On 24.05.2022 01:35, mathurinm wrote:
Same snippet but with 1e6 samples:
## -- End pasted text -- [[1. 0.89992156 0.80996923] [0.89992156 1. 0.8999785 ] [0.80996923 0.8999785 1. ]] [[1. 0.00910993 0.00873657] [0.00910993 1. 0.00923818] [0.00873657 0.00923818 1. ]]
so multiplication by 0.01 ($\rho$)
Regarding: "and only keep a single nonzero value in each of the columns, then it's very likely that these two values are going to be at two very different indices, right" yes, but once in a while (1 out of n_samples), the indices match and you get a non zero expectation.
-- Reply to this email directly or view it on GitHub: https://github.com/jolars/benchmark_lasso_path/issues/13#issuecomment-1135574257 You are receiving this because you authored the thread.
Message ID: @.***>
If you want independent supports from one column to the other (a legitimate assumption IMO) I suppose that it's not possible to have correlation higher than the column density, but if you find a way I'm interested !
If you want independent supports from one column to the other (a legitimate assumption IMO) I suppose that it's not possible to have correlation higher than the column density, but if you find a way I'm interested !

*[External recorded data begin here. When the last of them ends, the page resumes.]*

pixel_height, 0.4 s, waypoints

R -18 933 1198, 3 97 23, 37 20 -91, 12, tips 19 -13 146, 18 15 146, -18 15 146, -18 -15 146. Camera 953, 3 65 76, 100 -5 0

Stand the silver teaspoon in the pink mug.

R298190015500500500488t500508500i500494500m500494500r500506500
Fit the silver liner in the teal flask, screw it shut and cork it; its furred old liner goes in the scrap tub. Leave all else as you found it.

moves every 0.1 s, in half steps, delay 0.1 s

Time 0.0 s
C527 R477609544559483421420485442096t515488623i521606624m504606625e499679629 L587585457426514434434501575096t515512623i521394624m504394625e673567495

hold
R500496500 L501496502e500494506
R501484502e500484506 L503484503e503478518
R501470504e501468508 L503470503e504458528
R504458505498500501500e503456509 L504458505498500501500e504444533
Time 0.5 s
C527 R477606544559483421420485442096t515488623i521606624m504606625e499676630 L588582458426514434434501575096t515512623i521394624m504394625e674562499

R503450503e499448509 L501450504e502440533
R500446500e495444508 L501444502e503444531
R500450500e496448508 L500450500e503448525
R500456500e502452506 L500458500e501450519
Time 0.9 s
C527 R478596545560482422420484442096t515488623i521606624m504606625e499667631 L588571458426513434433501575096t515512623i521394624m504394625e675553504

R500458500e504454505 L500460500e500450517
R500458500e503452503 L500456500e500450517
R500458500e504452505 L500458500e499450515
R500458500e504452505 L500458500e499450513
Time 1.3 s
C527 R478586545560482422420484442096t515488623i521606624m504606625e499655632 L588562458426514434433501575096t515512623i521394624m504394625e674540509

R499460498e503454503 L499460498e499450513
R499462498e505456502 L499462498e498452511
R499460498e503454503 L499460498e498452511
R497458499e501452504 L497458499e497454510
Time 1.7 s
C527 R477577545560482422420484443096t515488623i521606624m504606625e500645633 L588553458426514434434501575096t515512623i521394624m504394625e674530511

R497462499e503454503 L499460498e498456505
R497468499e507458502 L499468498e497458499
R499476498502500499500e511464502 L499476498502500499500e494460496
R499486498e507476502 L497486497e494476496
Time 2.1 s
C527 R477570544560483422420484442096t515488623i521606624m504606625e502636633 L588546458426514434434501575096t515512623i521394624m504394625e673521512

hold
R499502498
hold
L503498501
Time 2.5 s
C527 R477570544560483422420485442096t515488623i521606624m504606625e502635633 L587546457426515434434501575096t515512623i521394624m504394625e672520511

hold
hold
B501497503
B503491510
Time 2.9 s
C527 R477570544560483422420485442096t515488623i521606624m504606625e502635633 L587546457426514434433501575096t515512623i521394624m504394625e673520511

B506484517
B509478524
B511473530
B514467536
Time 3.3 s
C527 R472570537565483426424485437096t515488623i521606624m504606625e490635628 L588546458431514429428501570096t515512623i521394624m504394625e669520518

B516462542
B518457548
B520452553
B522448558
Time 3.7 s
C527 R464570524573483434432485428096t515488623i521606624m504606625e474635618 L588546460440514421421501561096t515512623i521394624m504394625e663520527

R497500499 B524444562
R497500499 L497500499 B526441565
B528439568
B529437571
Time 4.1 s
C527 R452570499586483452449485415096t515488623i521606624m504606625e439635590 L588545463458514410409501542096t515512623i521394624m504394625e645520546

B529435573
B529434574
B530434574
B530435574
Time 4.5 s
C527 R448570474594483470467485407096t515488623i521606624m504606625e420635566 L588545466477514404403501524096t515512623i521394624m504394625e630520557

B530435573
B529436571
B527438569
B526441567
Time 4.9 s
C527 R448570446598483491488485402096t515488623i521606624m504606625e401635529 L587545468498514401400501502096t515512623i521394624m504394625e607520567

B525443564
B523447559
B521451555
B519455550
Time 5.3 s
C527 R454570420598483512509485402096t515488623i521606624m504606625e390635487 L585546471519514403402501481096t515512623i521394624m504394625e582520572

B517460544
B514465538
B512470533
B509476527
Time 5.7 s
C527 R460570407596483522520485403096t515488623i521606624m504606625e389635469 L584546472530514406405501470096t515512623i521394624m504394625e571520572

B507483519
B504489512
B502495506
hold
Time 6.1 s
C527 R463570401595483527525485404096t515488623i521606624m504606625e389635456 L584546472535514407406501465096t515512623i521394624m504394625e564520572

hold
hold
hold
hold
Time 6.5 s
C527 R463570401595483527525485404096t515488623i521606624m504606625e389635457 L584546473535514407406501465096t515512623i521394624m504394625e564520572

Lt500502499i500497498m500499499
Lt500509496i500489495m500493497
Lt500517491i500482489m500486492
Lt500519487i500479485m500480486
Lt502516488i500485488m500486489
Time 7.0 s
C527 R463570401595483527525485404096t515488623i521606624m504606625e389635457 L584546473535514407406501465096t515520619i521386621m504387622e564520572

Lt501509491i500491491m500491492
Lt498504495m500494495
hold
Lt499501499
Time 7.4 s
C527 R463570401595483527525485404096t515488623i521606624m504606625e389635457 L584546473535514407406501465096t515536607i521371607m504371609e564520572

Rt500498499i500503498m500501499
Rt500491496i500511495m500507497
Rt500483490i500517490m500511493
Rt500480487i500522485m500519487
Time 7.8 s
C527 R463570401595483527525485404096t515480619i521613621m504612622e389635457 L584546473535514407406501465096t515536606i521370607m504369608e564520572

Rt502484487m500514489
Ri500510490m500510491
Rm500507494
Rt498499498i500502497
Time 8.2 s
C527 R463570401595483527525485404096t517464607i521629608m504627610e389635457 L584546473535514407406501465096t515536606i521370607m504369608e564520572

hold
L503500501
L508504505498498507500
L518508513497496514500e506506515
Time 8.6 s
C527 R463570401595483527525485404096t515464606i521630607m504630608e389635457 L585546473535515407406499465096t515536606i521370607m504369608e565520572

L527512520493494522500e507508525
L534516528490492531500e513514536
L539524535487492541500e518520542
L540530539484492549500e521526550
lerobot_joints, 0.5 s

Well... I guess that depends on what you consider the zeros to be. If you think they are values just like the non-zeros, then I don't see why the supports should be independent. If you consider them to be missing data completely at random, then sure it would not make sense to have it be correlated.
If we consider binary data instead, does that change things for you? Because there's of course a lot of very sparse data with binary values (e.g. microarray data) and highly correlated columns and you cannot simulate that type of data unless you allow the sparsity pattern to be correlated too.
Consider adding functions to simulate sparse data (binary X), with correlation structure, which should be useful when benchmarking in the p >> n regime.